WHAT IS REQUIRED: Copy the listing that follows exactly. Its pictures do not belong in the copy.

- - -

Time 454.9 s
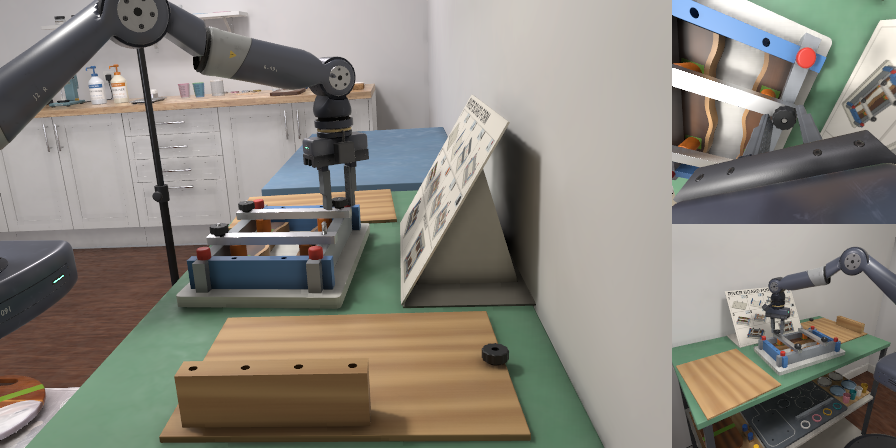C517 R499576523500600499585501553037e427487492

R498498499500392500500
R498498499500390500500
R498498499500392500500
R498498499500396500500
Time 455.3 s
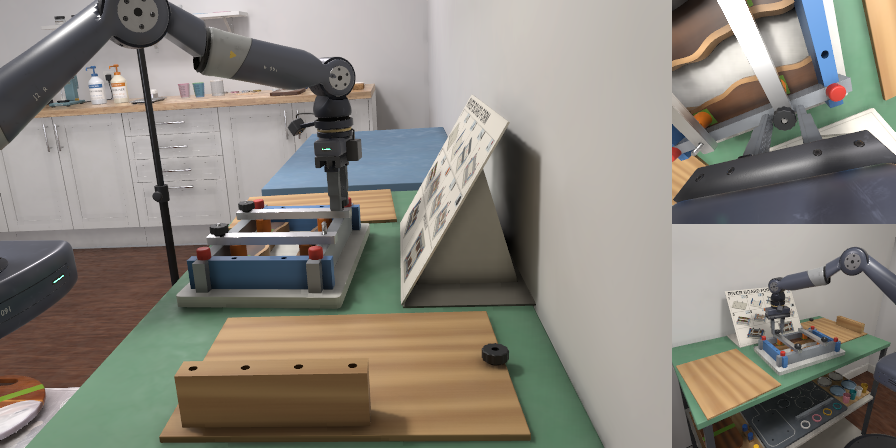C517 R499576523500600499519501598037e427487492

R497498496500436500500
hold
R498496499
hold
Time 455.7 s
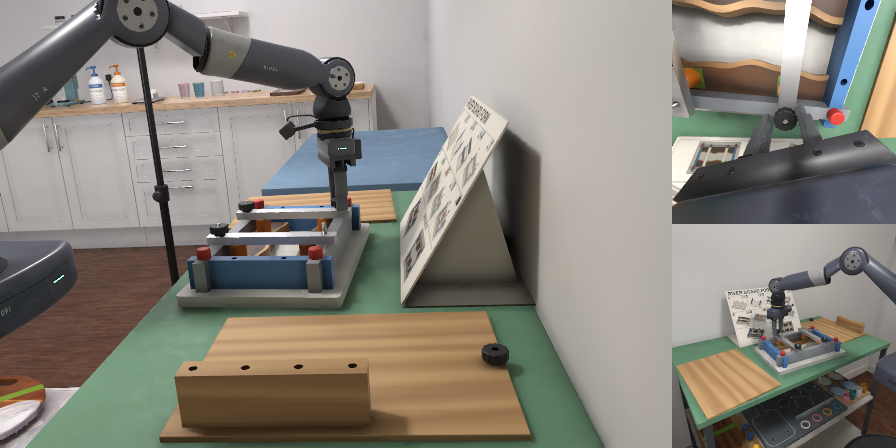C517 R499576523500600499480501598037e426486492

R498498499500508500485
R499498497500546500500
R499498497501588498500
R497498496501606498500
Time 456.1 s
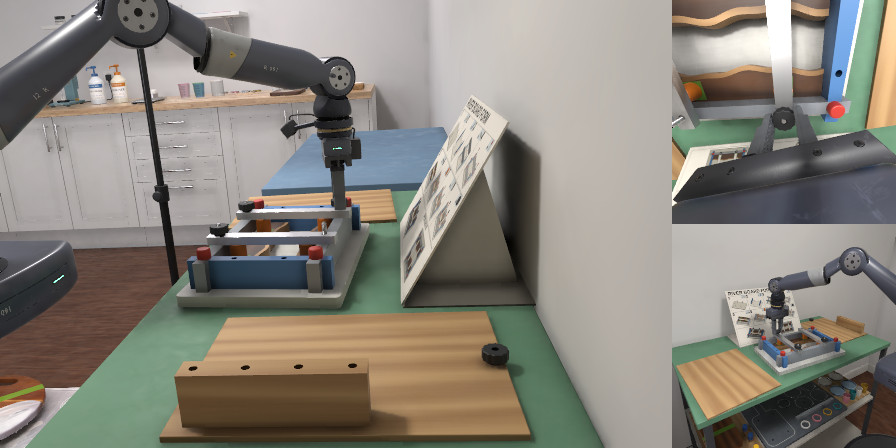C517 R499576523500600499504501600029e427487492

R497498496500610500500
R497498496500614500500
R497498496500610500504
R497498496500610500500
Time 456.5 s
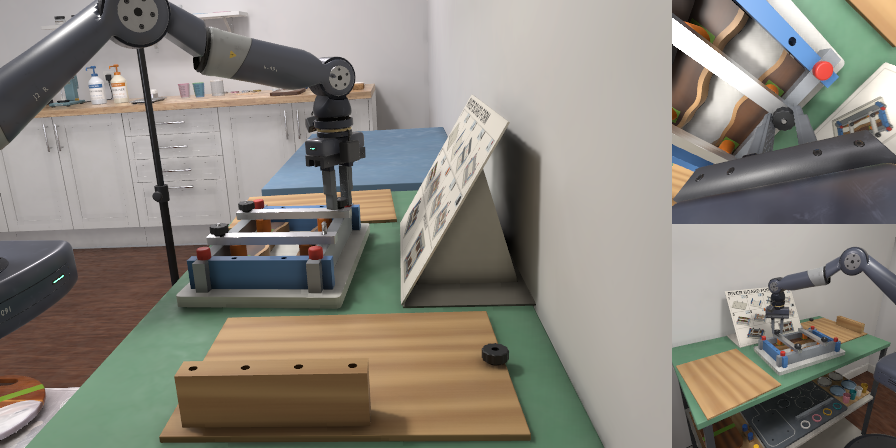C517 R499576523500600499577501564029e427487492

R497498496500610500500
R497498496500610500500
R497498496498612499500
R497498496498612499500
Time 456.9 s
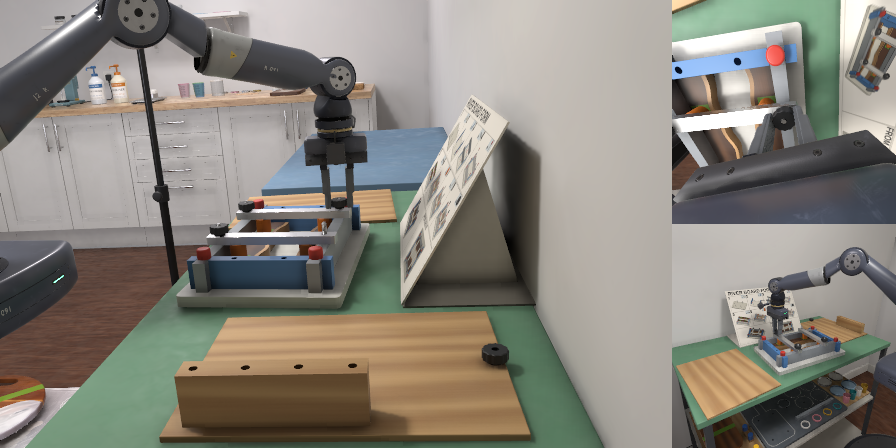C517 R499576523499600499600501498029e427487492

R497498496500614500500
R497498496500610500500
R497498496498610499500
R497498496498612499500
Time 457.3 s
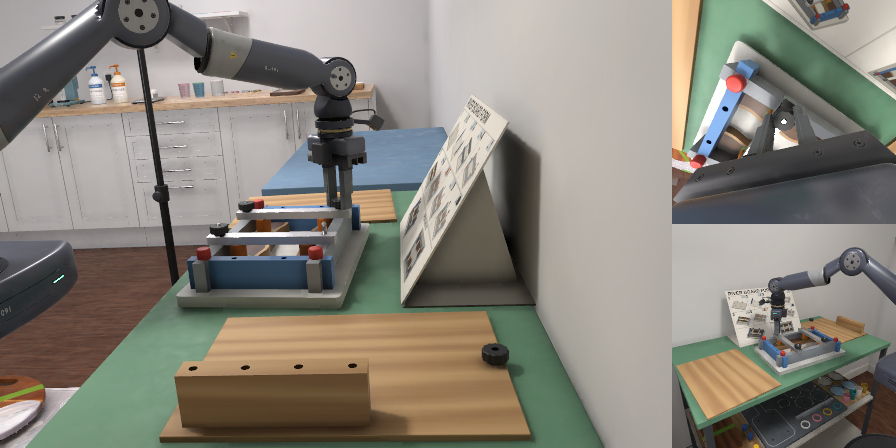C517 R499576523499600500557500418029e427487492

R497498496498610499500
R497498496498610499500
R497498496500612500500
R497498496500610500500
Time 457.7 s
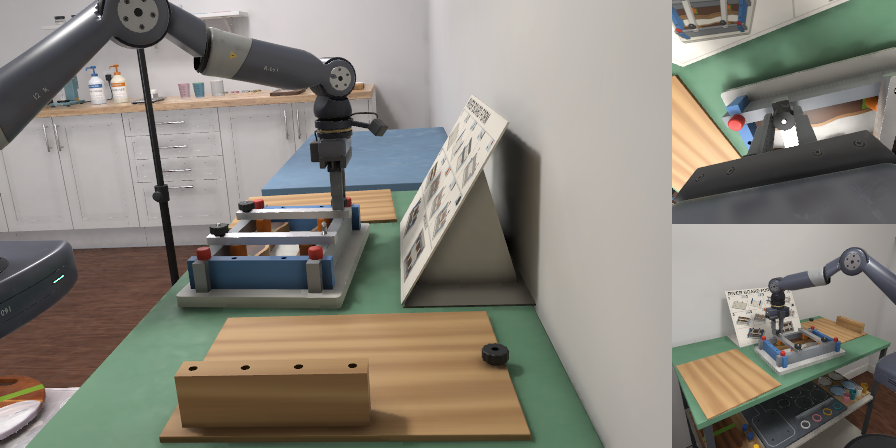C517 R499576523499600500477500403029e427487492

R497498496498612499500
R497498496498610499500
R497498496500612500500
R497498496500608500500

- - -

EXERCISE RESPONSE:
Time 454.9 s
C517 R499576523500600499585501553037e427487492

R498498499500392500500
R498498499500390500500
R498498499500392500500
R498498499500396500500
Time 455.3 s
C517 R499576523500600499519501598037e427487492

R497498496500436500500
hold
R498496499
hold
Time 455.7 s
C517 R499576523500600499480501598037e426486492

R498498499500508500485
R499498497500546500500
R499498497501588498500
R497498496501606498500
Time 456.1 s
C517 R499576523500600499504501600029e427487492

R497498496500610500500
R497498496500614500500
R497498496500610500504
R497498496500610500500
Time 456.5 s
C517 R499576523500600499577501564029e427487492

R497498496500610500500
R497498496500610500500
R497498496498612499500
R497498496498612499500
Time 456.9 s
C517 R499576523499600499600501498029e427487492

R497498496500614500500
R497498496500610500500
R497498496498610499500
R497498496498612499500
Time 457.3 s
C517 R499576523499600500557500418029e427487492

R497498496498610499500
R497498496498610499500
R497498496500612500500
R497498496500610500500
Time 457.7 s
C517 R499576523499600500477500403029e427487492

R497498496498612499500
R497498496498610499500
R497498496500612500500
R497498496500608500500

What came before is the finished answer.